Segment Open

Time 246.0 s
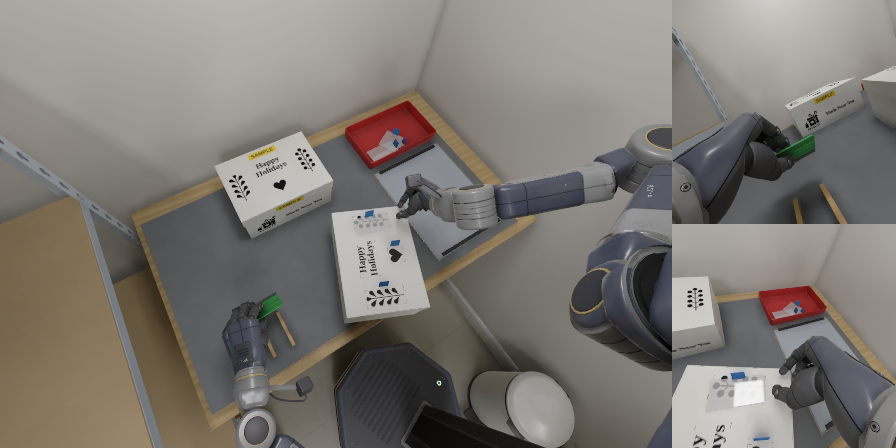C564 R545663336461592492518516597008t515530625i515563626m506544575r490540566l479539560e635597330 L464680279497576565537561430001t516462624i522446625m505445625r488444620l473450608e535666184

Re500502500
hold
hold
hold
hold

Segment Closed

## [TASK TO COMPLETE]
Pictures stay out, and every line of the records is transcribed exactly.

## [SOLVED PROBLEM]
Time 246.0 s
C564 R545663336461592492518516597008t515530625i515563626m506544575r490540566l479539560e635597330 L464680279497576565537561430001t516462624i522446625m505445625r488444620l473450608e535666184

Re500502500
hold
hold
hold
hold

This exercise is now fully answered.